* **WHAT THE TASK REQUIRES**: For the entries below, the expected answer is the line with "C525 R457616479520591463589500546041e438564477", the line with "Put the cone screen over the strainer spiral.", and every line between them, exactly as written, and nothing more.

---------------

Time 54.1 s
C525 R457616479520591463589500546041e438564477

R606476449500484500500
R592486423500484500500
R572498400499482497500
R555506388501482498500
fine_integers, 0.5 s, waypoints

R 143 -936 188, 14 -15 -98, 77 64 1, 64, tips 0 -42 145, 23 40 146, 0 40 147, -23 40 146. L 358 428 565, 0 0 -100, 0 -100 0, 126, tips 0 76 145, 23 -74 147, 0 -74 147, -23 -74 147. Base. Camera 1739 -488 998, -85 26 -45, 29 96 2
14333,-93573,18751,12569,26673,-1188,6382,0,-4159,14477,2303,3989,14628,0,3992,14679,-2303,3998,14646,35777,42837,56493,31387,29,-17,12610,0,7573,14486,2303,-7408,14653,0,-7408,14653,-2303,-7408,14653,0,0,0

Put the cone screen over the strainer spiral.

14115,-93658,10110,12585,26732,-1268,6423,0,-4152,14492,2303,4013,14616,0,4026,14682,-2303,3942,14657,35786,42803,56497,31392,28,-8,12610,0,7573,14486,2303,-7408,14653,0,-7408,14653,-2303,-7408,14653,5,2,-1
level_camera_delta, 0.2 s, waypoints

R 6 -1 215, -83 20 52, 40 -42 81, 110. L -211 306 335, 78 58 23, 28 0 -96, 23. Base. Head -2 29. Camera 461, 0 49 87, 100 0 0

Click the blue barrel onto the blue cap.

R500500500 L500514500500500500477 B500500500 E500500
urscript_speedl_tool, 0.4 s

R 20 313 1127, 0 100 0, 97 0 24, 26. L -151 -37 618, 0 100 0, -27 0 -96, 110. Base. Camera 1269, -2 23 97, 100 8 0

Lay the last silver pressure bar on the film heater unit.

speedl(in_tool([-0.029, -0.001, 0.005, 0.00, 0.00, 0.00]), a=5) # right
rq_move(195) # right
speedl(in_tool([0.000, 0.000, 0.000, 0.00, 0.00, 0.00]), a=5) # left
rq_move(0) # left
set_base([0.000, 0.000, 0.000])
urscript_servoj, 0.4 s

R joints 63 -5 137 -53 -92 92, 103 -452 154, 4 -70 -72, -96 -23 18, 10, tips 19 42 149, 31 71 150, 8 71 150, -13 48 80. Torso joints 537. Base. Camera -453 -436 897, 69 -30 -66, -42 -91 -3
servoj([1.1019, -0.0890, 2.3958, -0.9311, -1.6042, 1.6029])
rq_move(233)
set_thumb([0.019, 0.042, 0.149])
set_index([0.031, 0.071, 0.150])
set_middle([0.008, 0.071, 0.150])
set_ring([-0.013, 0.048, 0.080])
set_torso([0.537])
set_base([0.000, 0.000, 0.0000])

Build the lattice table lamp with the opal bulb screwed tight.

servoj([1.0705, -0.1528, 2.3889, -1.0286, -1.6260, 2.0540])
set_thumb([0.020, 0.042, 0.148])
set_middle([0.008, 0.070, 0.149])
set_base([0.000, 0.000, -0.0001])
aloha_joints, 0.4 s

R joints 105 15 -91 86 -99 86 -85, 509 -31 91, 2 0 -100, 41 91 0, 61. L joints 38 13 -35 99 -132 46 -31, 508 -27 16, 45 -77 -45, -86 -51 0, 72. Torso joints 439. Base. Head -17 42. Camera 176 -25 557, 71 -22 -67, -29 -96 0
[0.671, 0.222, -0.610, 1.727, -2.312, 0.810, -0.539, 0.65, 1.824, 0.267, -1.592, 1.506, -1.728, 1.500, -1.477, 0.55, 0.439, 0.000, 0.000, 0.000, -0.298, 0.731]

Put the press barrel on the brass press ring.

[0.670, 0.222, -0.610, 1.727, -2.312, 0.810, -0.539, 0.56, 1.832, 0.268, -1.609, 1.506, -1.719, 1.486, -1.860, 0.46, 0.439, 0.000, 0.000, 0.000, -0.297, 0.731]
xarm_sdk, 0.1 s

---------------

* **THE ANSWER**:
C525 R457616479520591463589500546041e438564477

R606476449500484500500
R592486423500484500500
R572498400499482497500
R555506388501482498500
fine_integers, 0.5 s, waypoints

R 143 -936 188, 14 -15 -98, 77 64 1, 64, tips 0 -42 145, 23 40 146, 0 40 147, -23 40 146. L 358 428 565, 0 0 -100, 0 -100 0, 126, tips 0 76 145, 23 -74 147, 0 -74 147, -23 -74 147. Base. Camera 1739 -488 998, -85 26 -45, 29 96 2
14333,-93573,18751,12569,26673,-1188,6382,0,-4159,14477,2303,3989,14628,0,3992,14679,-2303,3998,14646,35777,42837,56493,31387,29,-17,12610,0,7573,14486,2303,-7408,14653,0,-7408,14653,-2303,-7408,14653,0,0,0

Put the cone screen over the strainer spiral.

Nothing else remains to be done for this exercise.